Across his professional engagements, Jude frequently sees recurring challenges such as undefined roles between IT and business units, outdated risk registers, fragmented data-management practices, insufficient oversight of digital suppliers and inconsistent monitoring of digital or automated systems. These weaknesses increasingly contribute to downtime, service instability, privacy concerns and regulatory exposure.

To address these challenges, he recommends several practical steps:

1. Strengthen governance ownership: Define clear responsibilities across IT, cybersecurity, operations and leadership so that digital and AI-related risks are managed consistently.

2. Keep digital and AI risk registers updated: Review risks regularly, link them to controls and update them when systems, models or tools evolve.

3. Improve vendor and third-party oversight: Assess suppliers handling cloud, security, data or AI tools; verify their controls; and document approval and re-evaluation processes.
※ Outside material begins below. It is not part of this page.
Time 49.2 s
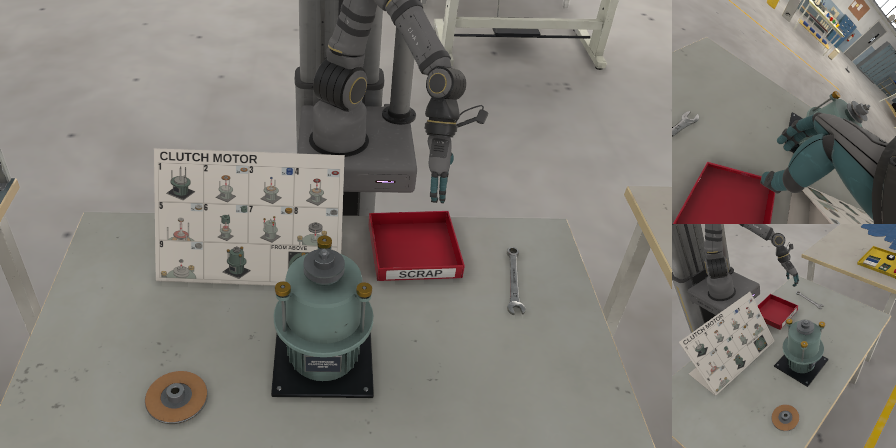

Ensure that information security requirements and applicable contractual clauses are included in their service level agreements or purchase orders.

4. Enforce structured change control: Ensure system updates, integrations, configuration modifications or AI model changes are assessed for impact before implementation.

5. Strengthen monitoring and reporting: Use dashboards, internal reviews and audits to track incidents, exceptions and control performance.

“Digital transformation without governance creates more instability than efficiency,” Jude said. “Structured, ISO-aligned governance supports clarity, accountability and better decision-making, which allows organisations to scale safely and build trust with regulators and customers.”
As organisations adopt cloud computing, AI-driven systems and distributed workplaces, Jude believes governance maturity will become a defining competitive advantage. He highlights the growing overlap between cybersecurity, privacy, AI governance, business continuity and operational performance as evidence that organisations need integrated governance approaches rather than isolated technical solutions.

“Technology will continue to advance,” he added. “What will distinguish successful organisations is the discipline of their governance systems and how consistently those systems are applied across operational, digital and strategic layers.”

Jude continues to contribute to the development of governance and management-system practices through consulting, integrated audits, training and publications on digital governance, AI readiness, organisational performance and quality leadership.